Another search for owls didn't find any. The people who usually look for the Tawny owlets are not in the park for one reason or another, and it is just me and thousands of trees. They will turn up eventually.
Meanwhile there were other birds to see, including a Treecreeper near the Tawny Owls' tree.
The Jackdaws have extended their territory south to the Flower Walk, where there are fewer Carrion Crows.
Their original area, around the Speke obelisk, is inconveniently close to the big colony of crows in the northwest corner of Kensington Gardens. When I tried to feed the Jackdaws here, crows kept barging in and grabbing their biscuits.

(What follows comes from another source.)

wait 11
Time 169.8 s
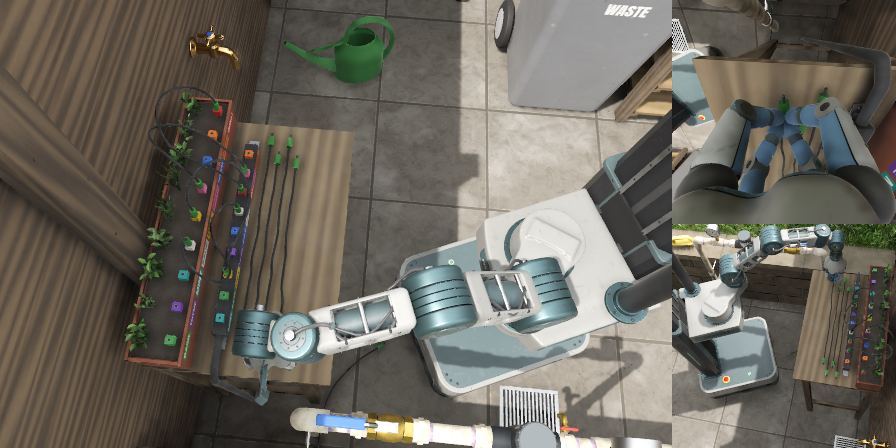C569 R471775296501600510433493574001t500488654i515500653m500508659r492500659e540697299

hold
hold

This is one of the crow family near the Italian Garden; it is a junior bird hatched last year. It was shredding a plastic bag which it had got out of a waste bin.
I suppose that this is a novel nesting material. Great Crested Grebes also use plastic bags, whole, in their nests, as they find them easier to build with and more durable than algae.
The pair of Moorhens on the willow near the bridge also seem to be thinking of nesting, as they were climbing up the branches to the hole they use.
The nest site is invisible from below and from the parapet of the bridge. It has been in use for several years.
The Mute Swans on the Long Water have returned to their nest in the reeds near the Italian Gardens. Although they visit the place often, they aren't occupying it continuously; evidently they don't have any eggs yet.
The wooden posts in the lake near Peter Pan, until recently thronged with Black-Headed Gulls, were unoccupied except for this lonely first-year bird which for some reason has not flown off with the others.